A very interesting system that was originally designed for the 1955 Oldsmobile 88 was the Hydramatic automatic transmission. When compared to other automatic transmission systems of that time, it was superior because it had a low engine idle speed (about 900 rpm), which greatly reduced the amount of air turbulence inside the motor and created less heat in the motor. This made for smoother operation inside the motor and more horsepower produced by it. The electric controls for changing gears were located under the dash, so there were no cables hanging down from under the hood.

Eighty-Eight Performance

The 1955 Oldsmobile 88 had dual exhaust outlets with chrome tips that were very stylish. This made the car more powerful than any other American car of its time. Its horsepower rating was better than most full-sized cars on the market, which included the Chrysler 300F, the ’55 Cadillac Eldorado, and even some of today’s top sports cars.

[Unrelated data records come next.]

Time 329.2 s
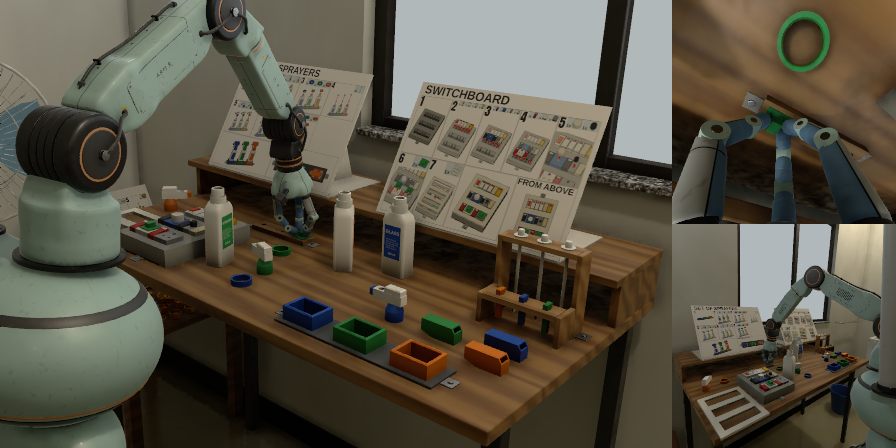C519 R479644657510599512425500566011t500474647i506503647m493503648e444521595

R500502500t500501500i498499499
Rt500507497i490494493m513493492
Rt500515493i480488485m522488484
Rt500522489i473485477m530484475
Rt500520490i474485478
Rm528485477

The 1955 Oldsmobile Eighty-Eight was one of America’s most exciting cars. It was just smooth and elegant. Although it used a lot of aluminum components to reduce weight, the car wasn’t all that light by today’s standards. The Eighty-Eight weighed just over 5,000 pounds. The power plant gave the car a top speed of over 100 mph.

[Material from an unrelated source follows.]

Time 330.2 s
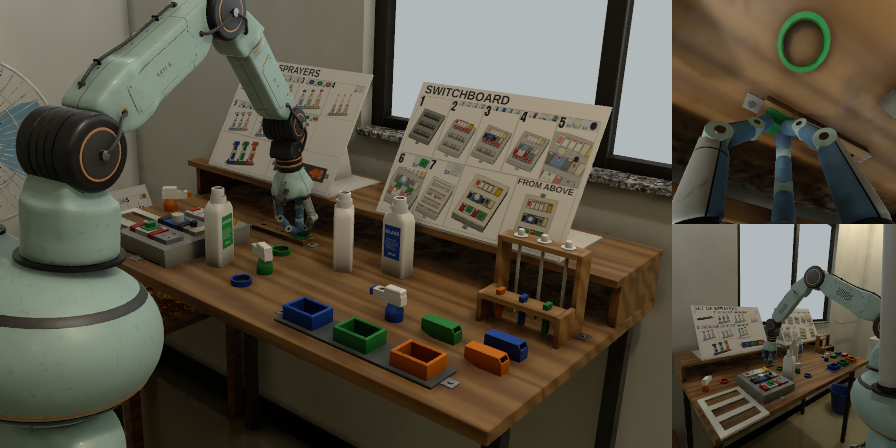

The 1955 Oldsmobile 88 was one of the most innovative cars ever produced in America at that time, and it remains so today. It has never lost its popularity or its legacy. The car is amazingly successful today–it outsells the Ford Thunderbird, the Cadillac Eldorado, and even some of today’s top sports cars. The 1955 Oldsmobile 88 is one of America’s most popular cars. Some people consider it to be one of the best factory-built cars ever made. It is truly one of the great classic American vehicles.